I need your advice. My husband thinks we should get an installment loan to update our home. Although we can do a lot of the labor ourselves, we need materials, tools, and some professional labor to get what we both want. I would rather save for a year, but he has time in his schedule and would like to start over the holidays. Which approach is best?
Fixer Upper Fever
Dear Fixer Upper Fever,
With the impact of the wildly popular TV program, Fixer Upper, many people are looking to make significant improvements to their home.
I was just recently in Cape Town, South Africa hosted by a Christian couple who also have “Fixer Upper Fever”. They had several books by Chip and Joanna Gaines on their coffee table and the wife told me how she hoped to travel to Waco, Texas one day for inspiration and ideas for their home!
Let me help you with that fever. There are good ways to fix up your home; those would be additions that add value. And there are bad ways to fix up your home; those would be additions that do not add value but cost time and money.
But your question is not centered around what additions you want to make as much as how you plan to pay for your fixer upper dream come true: by paying cash or borrowing money.
Fixing Up the Home Using an Installment Loan
I want to give you some insights into the ‘installment loan industry” before I give you my advice. Installment loans are borrowed funds that are repaid in equal parts over a set period of time. They are different from credit cards or revolving credit which varies monthly. In some cases, installment loans can be creatively structured to fit your time table.
Personal loans, auto loans, and home mortgages are types of installment loans. And, there’s a rise in online installment borrowing. Many of the same subprime lenders that specialized in payday lending are now promoting online installment loans.
Americans are becoming increasingly dependent on debt. We see it in the form of unsecured personal loans, mortgages, auto, credit-card, and student debt.
After the Great Recession, many payday lenders saw the “opportunity” to meet the needs of the working class through loans that side-stepped regulations.
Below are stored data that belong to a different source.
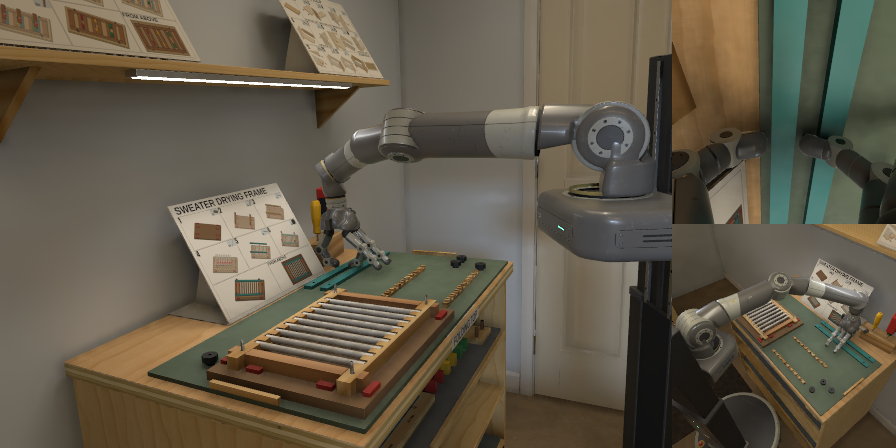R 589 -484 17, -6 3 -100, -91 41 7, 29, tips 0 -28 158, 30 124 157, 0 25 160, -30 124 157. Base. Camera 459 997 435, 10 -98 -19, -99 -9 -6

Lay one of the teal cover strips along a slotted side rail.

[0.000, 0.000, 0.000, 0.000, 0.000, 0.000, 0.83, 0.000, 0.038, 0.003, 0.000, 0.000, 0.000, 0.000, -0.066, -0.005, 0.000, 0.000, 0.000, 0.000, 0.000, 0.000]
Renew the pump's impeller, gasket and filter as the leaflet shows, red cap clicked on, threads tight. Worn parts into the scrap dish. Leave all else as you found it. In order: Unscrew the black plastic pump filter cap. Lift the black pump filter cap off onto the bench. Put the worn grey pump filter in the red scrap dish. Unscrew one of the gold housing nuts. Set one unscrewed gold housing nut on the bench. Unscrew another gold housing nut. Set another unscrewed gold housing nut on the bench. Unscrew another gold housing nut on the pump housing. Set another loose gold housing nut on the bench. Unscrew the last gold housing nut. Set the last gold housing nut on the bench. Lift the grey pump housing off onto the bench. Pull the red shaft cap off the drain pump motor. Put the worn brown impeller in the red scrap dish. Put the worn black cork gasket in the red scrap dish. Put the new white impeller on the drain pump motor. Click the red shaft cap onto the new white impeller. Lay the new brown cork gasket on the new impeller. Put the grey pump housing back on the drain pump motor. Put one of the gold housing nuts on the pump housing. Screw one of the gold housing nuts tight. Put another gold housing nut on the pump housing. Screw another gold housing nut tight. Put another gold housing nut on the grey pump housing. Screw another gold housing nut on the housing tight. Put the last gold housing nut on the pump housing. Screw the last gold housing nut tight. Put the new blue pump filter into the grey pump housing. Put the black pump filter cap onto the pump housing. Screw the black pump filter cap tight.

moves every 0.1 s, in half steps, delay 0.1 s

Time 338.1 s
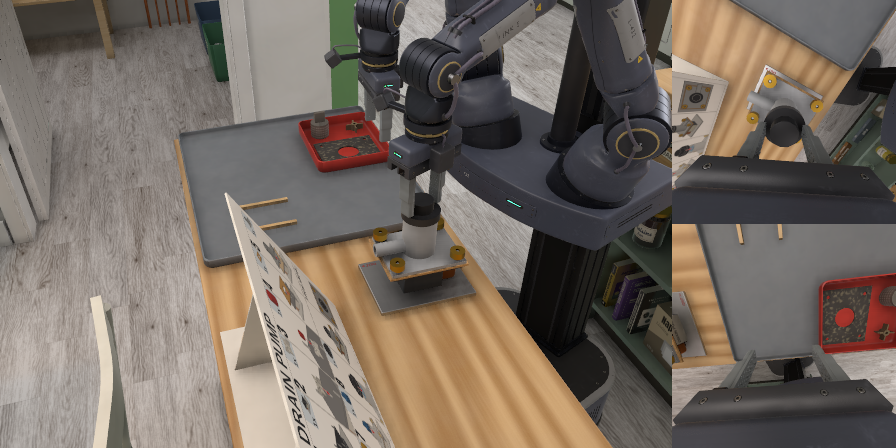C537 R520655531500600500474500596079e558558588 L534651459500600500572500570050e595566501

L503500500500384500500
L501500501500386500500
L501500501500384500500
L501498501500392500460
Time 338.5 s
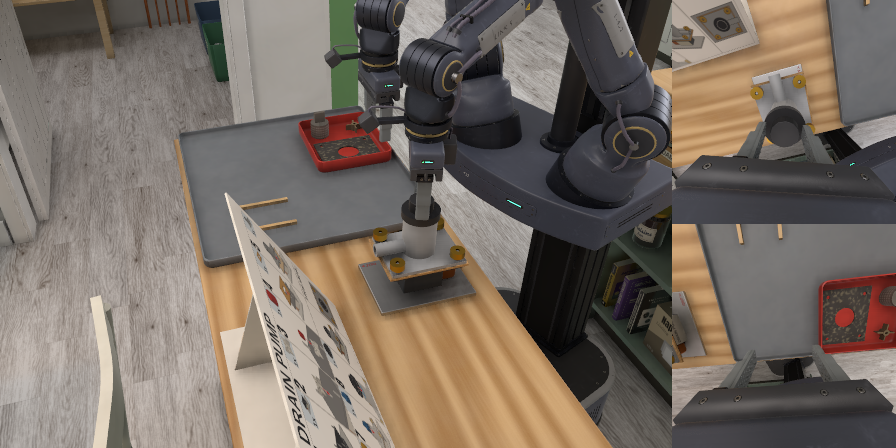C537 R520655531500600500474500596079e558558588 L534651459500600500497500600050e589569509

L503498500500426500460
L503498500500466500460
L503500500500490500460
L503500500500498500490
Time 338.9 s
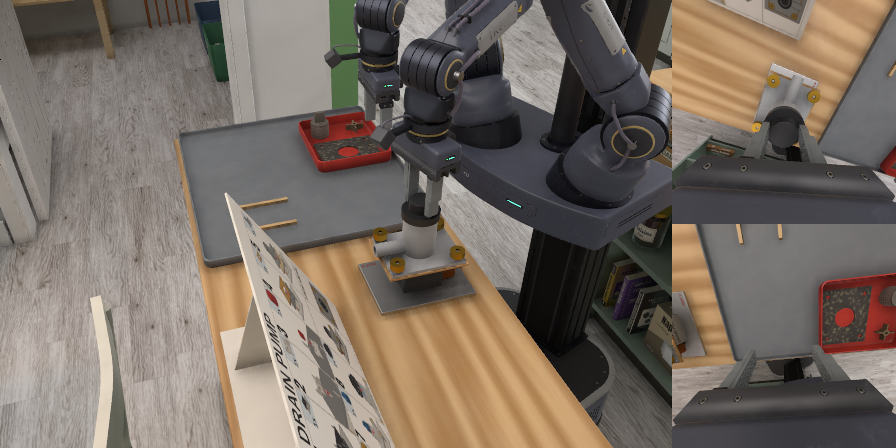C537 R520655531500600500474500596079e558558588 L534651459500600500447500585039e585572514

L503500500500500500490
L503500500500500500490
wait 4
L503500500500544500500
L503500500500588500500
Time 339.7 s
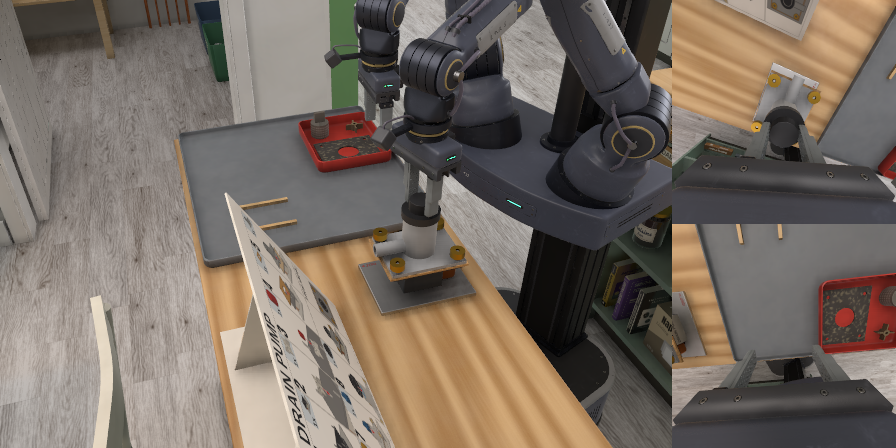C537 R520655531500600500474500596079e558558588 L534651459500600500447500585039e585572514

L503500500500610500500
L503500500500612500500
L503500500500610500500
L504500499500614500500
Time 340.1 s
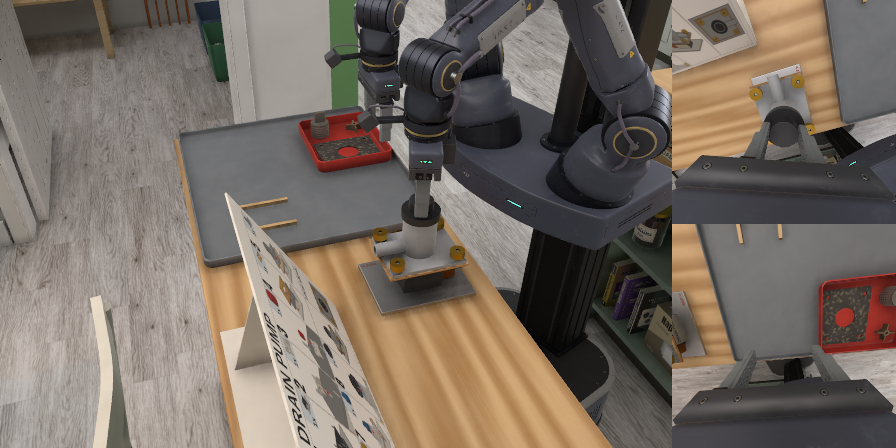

Over a period of five years, non-prime borrowers have accumulated approximately $50 billion on installment plans.
Those of us who studied and survived the subprime mortgage crisis hear alarms at the increase in debt among the less than prime borrowers. Payday loans are perceived to target America’s poor, but these online installment loans aim for the working-class who are struggling to keep afloat.
Granted, there are times when a loan is necessary. Emergencies hit when many are unprepared. People who can borrow from a reputable institution like a credit union get interest rates that are usually much lower.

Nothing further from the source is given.